During loop 10, I realized I’d been running for a full loop in the dark by myself.  I started to get a little spooked–I really fucking hate the woods at night, even when we’re camping, and I do everything I can to avoid being alone in the woods at night.  Then I reminded myself to keep moving forward and stop thinking about what might be lurking in the woods to get me.  I started dogging it a little bit because I knew I could finish the 10th loop with plenty of time to spare.  Sections that I should’ve run, I would stop.  At one point, I came into a clearing and realized how starry the sky was and stopped to walk and look around and take it in.  It was incredible.  I kept moving and crossed the timing tent at 5:42:18.  A super muddy marathon on under-trained legs that had not had much sleep in the past 3 weeks and with a brain that is pretty emotionally spent in 5:42:18??? I’ll take it.

mud.JPG

Some take aways:

  1. The more you run long, the more your body can handle it.  I never believed in that stuff, but other than my hip flexors today, I feel good.  If it hadn’t been so muddy, I’ll bet I’d have felt fine today.  There’s something to be said for muscle memory.  Of course, training is a good plan, too…Maybe I should try that next time…

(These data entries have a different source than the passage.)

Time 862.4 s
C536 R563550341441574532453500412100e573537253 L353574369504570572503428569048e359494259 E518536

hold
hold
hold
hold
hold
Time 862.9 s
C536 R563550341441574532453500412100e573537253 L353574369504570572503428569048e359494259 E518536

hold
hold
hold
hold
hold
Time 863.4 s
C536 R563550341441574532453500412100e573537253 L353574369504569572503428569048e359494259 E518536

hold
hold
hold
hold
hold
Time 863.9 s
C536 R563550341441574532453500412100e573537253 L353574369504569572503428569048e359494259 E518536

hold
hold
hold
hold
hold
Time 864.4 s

  2. While it pains me to say this, I guess snow may have been better–not enough to need snowshoes, of course, but enough snow and cold to keep the ground frozen.

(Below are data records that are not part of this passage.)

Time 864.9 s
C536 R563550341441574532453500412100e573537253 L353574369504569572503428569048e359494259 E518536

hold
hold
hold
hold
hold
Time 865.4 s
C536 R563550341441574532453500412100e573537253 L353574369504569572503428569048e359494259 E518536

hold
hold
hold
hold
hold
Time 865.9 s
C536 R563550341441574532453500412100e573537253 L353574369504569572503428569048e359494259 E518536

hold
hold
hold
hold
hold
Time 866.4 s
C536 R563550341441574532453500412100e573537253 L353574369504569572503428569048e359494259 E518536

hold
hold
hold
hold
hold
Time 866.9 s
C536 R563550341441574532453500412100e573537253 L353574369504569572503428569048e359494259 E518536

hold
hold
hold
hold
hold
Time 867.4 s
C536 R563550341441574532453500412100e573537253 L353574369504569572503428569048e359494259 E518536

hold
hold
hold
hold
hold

  3. I was a little disappointed with myself and then I realized that only 5 other women ran farther than me–3 did one extra loop and 2 made it to 13 loops (which is SERIOUSLY impressive).  It’s hard to be disappointed when I can see how much I’ve grown and improved in such a short time.  A year or two ago, I’d almost definitely have quit running this race.
  4. Chafing really hurts.  Blah.  I need some new sports bras.
  5. If I decide at the end of a race (that I’ve been falling apart in) that I am going to race again, I can do it.  At Virgil, I gained some time back after a couple of bad spots.  Yesterday, I managed to pull it back together at the end of the race…it still wasn’t pretty and I’d have liked to run better, but all things considered, it was alright.
  6. I have the greatest husband in the world.  Among other things he excels at, he is a master aid station-er.  He doesn’t let me stick around and wallow in my misery (but does give me hip and butt massages before making me go back out).  He helps me change shoes.  He kept my fruit roll ups warm (insider tip: they crack into a billion pieces if they get cold).  He heckled when I needed to be heckled, he was understanding when he needed to be understanding (without being soft and letting me bitch too much or quit).  There is no one else I’d rather come into an aid station to see waiting to help me out.  He is the reason that I can keep going.  I love you, Eric, for giving up your whole Saturday afternoon and evening to watch me get muddy and sore and tired and keep me going.